Harmloser Spuk am "Totschlag"
Der "Totschlag" ist ein Hügel an der Straße nach Fürstenberg in der Nähe des Kastavensees. In früheren Zeiten ist dort auf mysteriöse Weise ein Reisender umgekommen. Seit jener Zeit spukt diese Geschichte in den Köpfen der alten Lychener. Und so hütete sich früher jeder, bei Dämmerung oder im Morgengrauen an diesem schaurigen Ort vorbeizukommen. In der Vorkriegszeit ereignete sich folgende Episode:
Hermann Zabel wohnte früher in der heutigen Berliner Straße Nr. 24. Während Zabel vor dem Krieg im Siemens'schen Kabelwerk Berlin arbeitete, fuhr er regelmäßig zum Wochenende nach Lychen. Häufig reiste er erst mit dem Frühzug am Montag von Fürstenberg nach Berlin zurück. Da von Lychen frühmorgens keine Bahnverbindung zu diesem Zug bestand, musste Zabel also die 12 Kilometer laufen. In aller Herrgottsfrühe machte er sich auf den Weg. Als er sich dem Kastavensee näherte, zog ein dichter Nebel auf. Die Schwaden zogen durch die dichten Wachholderbüsche und zauberten allerlei sonderbare Gestalten hervor. Vom Zauber des Seltsamen und Geheimnisvollen gefangen, wanderte Zabel wie im Märchenwald weiter. Da tauchten plötzlich Schatten vor ihm auf. Leise Stimmen ertönten. Schritte waren zu hören, die langsam näher kamen. Noch war nichts Genaues zu erkennen, dann aber - er glaubte seinen Augen kaum - träumte oder wachte er? - tauchte vor ihm ein richtiger Räuber auf mit einem federgeschmückten Hut, großen Stulpenstiefeln, einem gewaltigen Säbel und einer Pistole an der Seite. Und wen führte er mit sich? Wahrhaftig eine Prinzessin, eine richtige Prinzessin mit Krone und Schleier!

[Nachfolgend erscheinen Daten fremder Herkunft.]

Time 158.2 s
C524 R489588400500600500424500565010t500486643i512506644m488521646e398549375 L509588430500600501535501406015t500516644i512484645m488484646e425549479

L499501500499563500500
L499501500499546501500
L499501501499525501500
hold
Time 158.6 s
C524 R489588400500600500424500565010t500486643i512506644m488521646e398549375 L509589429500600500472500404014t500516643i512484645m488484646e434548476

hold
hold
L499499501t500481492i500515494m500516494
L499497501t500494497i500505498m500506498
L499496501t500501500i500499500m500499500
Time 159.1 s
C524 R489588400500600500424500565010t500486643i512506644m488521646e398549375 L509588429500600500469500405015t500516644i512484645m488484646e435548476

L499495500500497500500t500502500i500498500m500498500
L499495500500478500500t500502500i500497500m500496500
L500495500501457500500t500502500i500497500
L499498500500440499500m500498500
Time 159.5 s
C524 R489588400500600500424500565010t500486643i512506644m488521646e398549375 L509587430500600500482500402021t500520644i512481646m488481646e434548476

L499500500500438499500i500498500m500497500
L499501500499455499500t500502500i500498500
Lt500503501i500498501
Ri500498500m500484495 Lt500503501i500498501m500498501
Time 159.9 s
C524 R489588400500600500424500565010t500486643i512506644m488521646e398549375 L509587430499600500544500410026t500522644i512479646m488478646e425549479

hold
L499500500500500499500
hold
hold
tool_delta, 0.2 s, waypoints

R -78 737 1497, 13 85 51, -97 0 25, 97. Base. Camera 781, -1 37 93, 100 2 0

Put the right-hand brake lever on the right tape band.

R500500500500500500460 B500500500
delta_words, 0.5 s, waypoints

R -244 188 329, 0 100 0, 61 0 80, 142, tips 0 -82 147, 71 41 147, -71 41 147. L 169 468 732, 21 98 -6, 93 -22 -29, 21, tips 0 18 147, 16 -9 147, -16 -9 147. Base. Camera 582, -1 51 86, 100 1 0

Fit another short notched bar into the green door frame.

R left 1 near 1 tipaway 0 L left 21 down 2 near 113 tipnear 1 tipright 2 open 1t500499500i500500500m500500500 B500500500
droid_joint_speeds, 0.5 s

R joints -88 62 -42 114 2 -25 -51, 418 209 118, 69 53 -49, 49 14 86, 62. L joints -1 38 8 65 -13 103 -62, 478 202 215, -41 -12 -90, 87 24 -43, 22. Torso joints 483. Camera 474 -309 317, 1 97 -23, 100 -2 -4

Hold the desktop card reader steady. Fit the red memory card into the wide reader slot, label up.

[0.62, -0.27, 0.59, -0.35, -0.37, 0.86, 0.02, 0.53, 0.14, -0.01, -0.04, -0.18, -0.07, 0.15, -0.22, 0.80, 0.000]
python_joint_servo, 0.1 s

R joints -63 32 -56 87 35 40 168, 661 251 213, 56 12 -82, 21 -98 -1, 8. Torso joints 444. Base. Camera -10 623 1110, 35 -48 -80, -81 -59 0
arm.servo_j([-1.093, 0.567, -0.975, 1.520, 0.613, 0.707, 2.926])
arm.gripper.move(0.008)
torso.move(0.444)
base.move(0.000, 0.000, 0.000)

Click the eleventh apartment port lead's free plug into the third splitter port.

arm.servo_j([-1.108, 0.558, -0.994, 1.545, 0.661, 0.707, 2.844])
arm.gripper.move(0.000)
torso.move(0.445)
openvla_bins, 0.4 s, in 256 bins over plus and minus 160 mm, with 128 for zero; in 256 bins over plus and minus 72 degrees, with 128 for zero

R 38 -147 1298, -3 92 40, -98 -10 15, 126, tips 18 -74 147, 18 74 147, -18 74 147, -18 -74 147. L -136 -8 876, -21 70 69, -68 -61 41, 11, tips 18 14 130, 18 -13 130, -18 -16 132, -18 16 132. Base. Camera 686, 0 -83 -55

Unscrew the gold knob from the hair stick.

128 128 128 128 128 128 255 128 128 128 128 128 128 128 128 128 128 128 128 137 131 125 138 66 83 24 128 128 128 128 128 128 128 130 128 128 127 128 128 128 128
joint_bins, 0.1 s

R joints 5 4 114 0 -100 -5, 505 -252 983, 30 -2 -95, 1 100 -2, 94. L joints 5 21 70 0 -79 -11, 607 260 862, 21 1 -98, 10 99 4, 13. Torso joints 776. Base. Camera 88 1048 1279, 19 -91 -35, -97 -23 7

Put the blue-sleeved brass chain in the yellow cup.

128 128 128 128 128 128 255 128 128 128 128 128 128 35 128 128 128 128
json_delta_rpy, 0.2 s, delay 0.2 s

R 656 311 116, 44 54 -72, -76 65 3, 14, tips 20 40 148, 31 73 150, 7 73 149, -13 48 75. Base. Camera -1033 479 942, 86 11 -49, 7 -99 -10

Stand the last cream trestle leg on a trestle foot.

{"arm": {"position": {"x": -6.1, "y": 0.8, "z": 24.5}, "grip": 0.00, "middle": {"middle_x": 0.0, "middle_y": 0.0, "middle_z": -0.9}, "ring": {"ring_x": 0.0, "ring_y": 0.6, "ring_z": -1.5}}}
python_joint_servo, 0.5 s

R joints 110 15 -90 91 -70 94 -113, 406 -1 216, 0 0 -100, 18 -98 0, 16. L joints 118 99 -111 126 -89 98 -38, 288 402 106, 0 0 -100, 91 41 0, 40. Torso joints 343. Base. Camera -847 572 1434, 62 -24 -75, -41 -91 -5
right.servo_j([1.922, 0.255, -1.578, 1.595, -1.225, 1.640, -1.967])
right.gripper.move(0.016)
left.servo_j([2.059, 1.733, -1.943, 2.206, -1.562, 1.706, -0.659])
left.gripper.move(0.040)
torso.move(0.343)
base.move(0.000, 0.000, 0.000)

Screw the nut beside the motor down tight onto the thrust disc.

Zabel rieb sich die Augen. Es stimmte, es waren keine Spukgestalten, sondern Menschen von Fleisch und Blut. Entschlossen ging er auf die Gruppe zu, bot ihnen einen "Guten Morgen" und fragte nach dem Wohin und Woher. Mürrisch antwortete der Räuber: "Ach, alles wegen der Weiber! Wir waren zu einem Maskenball in Fürstenberg. Ich wollte mit dem letzten Zug zurückfahren, aber die Weiber wollten noch weitermachen. So müssen wir nun nach Hause laufen!"
So verscheuchten die groben Worte des Räubers jäh die romantische Stimmung der "mondbeglänzten Zaubernacht".